Come anticipato, la polvere di creatina monoidrato contiene la più alta percentuale di creatina (87.9%) rispetto a tutte le altre forme in commercio, ad eccezione della creatina anidra (100%) che però, per il suo processo di sintesi, contiene maggiori impurità (3,5).
La creatina monoidrato viene considerata il gold standard per la supplementazione di creatina e per il confronto con altre forme di creatina, grazie alle sue proprietà fisiche e chimiche ben delineate: alta biodisponibilità, stabilità e basso costo. Inoltre, la letteratura scientifica nella sua totalità concorda riguardo la sua efficacia e sicurezza.

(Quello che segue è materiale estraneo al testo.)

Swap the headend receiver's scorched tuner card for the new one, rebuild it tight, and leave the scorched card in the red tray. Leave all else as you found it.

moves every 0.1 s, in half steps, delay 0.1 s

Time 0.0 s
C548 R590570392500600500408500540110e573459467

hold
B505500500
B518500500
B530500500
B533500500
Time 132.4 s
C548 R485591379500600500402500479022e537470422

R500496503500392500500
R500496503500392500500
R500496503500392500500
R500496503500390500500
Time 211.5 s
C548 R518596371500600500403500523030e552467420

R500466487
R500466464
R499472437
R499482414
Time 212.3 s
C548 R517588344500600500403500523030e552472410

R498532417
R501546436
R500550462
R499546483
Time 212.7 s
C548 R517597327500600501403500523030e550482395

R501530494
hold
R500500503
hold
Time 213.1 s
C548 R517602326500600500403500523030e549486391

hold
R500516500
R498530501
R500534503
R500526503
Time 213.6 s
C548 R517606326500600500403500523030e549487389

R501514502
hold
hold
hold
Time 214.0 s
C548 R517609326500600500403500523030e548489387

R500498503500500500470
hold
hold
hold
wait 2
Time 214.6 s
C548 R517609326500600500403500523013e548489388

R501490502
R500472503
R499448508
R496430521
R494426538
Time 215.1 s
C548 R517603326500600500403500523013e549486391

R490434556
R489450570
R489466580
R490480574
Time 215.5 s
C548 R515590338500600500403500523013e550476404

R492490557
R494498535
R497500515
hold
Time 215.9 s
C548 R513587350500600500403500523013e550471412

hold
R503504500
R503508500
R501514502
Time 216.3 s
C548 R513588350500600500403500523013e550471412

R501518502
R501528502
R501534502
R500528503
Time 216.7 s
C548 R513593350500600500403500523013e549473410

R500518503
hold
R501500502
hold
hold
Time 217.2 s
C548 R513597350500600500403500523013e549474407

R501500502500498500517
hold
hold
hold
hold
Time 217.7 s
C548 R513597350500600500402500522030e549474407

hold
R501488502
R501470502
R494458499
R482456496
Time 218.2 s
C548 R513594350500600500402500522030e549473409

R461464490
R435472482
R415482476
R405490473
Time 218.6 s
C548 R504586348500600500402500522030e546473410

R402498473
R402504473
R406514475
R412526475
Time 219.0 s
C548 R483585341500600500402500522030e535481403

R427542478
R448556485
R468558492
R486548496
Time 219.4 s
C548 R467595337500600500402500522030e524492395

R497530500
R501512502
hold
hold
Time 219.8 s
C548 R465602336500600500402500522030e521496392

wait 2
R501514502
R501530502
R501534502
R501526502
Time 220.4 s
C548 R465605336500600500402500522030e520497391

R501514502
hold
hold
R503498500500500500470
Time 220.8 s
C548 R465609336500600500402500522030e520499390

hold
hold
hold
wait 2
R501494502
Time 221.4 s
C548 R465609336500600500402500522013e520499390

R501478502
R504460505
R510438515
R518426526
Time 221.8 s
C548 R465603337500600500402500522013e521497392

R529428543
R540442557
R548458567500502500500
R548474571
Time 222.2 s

Infatti, la creatina monoidrato è sicura in soggetti sani che la utilizzano secondo dosaggi e modalità di assunzione raccomandati; al contrario, per altre forme di creatina che vengono commercializzate (come ad es. sali di creatina, creatina cloridrato, creatina tamponata) non sono state stabilite in maniera esaustiva l’efficacia e la sicurezza.
Qual è la forma migliore di creatina monoidrato?
La forma migliore di creatina monoidrato è la Creapure®, la forma più pura prodotta da Alzchem®, un’azienda tedesca che garantisce l’assenza di impurità e sostanze contaminanti.
Altre forme di creatina monoidrato possono contenere sostanze contaminanti sia per l’utilizzo di precursori chimici differenti, sia per la mancanza di controllo nei processi di sintesi (3,4,5).
Che differenza c’è tra creatina monoidrato e Creapure?
La differenza tra creatina monoidrato e Creapure è soltanto nella garanzia di maggiore purezza e qualità di quest’ultima.
La creatina Creapure rappresenta infatti il gold standard della creatina monoidrato e viene per questo utilizzata anche in numerose sperimentazioni cliniche condotte per stabilire la sicurezza e l’efficacia di questo integratore (4,5).
In conclusione, dati i vantaggi dell’integrazione di creatina per sportivi e non ed appurata la superiorità della forma monoidrato rispetto alle altre in commercio, la scelta della creatina Creapure è dettata dalla sua qualità e purezza, in considerazione degli elevati standard di produzione.